- Occupation: Actor
- Years active: 1745-1772

= Esther Brand (actress) =

British actress

Esther Brand (also known as Esther Hamilton, Esther Bland and Esther Sweeney) (fl. 1745–1772) was a British actress. She was a dramatic actress, but had a very good sense of humour. She was disliked by George Anne Bellamy, who nicknamed her "Tripe". She relied on charity towards the end of her life and was the reason for the founding of the Drury Lane Theatrical Fund. Brand would marry three times and would die destitute in London.

==Life and career==
She debuted on stage at Covent Garden Theatre on 12 December 1745 playing Queen Isabel in Henry V. She married a fellow actor with the surname Brand. She performed alongside David Garrick in 1746 playing Regan in King Lear, Anne Neville in Richard III, Emilia in Othello, and Dorinda in Strategem.

In 1748 she moved to Dublin where she performed at the Smock Alley Theatre.
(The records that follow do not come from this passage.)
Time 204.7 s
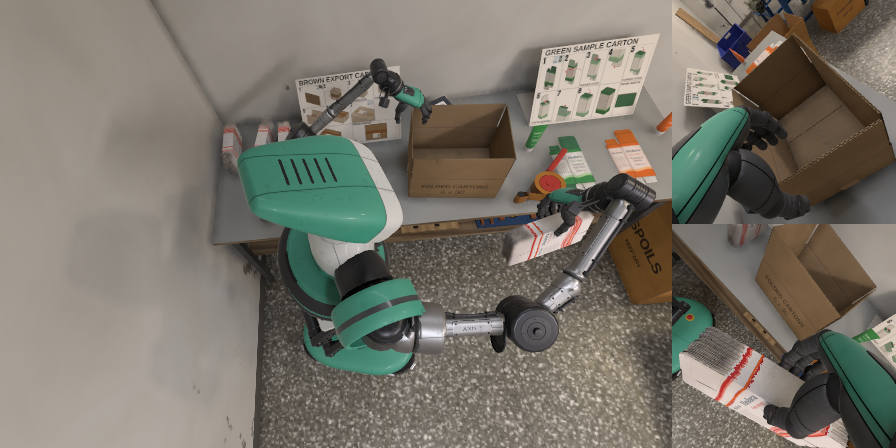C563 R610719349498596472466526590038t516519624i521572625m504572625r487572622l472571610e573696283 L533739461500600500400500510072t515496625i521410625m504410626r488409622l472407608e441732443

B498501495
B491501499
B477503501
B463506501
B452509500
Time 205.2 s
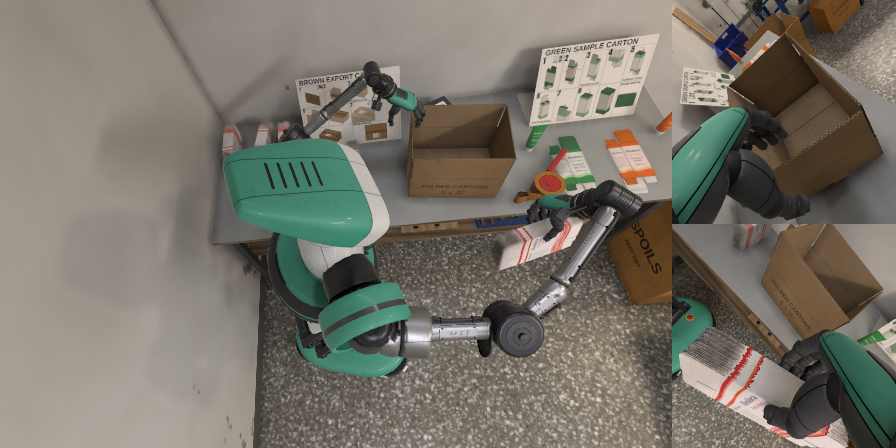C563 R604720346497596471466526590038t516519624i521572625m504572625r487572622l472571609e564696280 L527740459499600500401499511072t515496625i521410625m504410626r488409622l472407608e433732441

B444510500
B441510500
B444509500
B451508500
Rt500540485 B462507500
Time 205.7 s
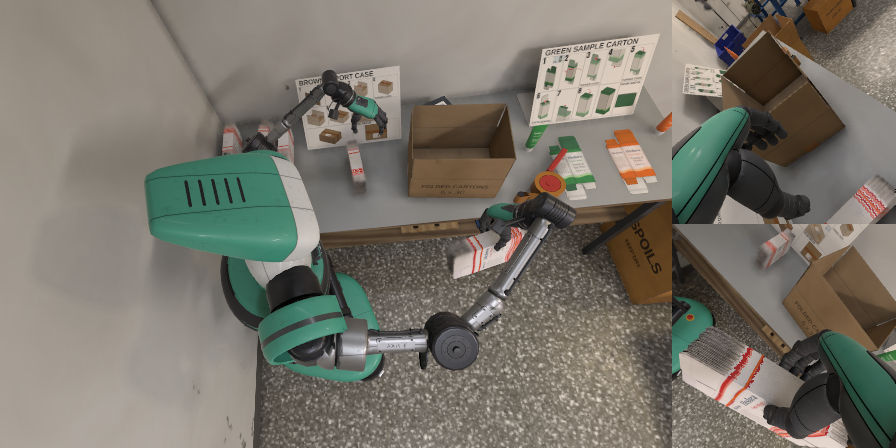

She returned to London in 1752 to perform at Covent Garden as Clarinda in Suspicious Husband. She would perform at Covent Garden for the next ten years. In 1753, she performed as Queen Elizabeth in Earl of Essex. The part was written for Brand. She returned as Emilia in Othello, once more, in 1754. Her career ended at Covent Garden because new management did not like her and released her out of her contract early. Her husband, Mr. Brand, died, and she remarried a Mr. Hamilton. He would take advantage of her financial security and is accused of having robbed her of 2,000 pounds.

After leaving Covent Garden, she moved back to Dublin. She remarried for a third time, taking on the surname Sweeney. He is also believed to have taken advantage of her wealth. She was discovered by Tate Wilkinson, who saw her performing in a poorly received ensemble of Romeo and Juliet. Wilkinson invited her to York, where she performed in 1772. Her final performance was on 11 April 1772, in York.

She returned to London, destitute. The Drury Lane Theatrical Fund was created due to her impoverished situation, since she was no longer employed at the theaters to receive pensions. She worked as the wardrobe manager at the Richmond Theatre until her death.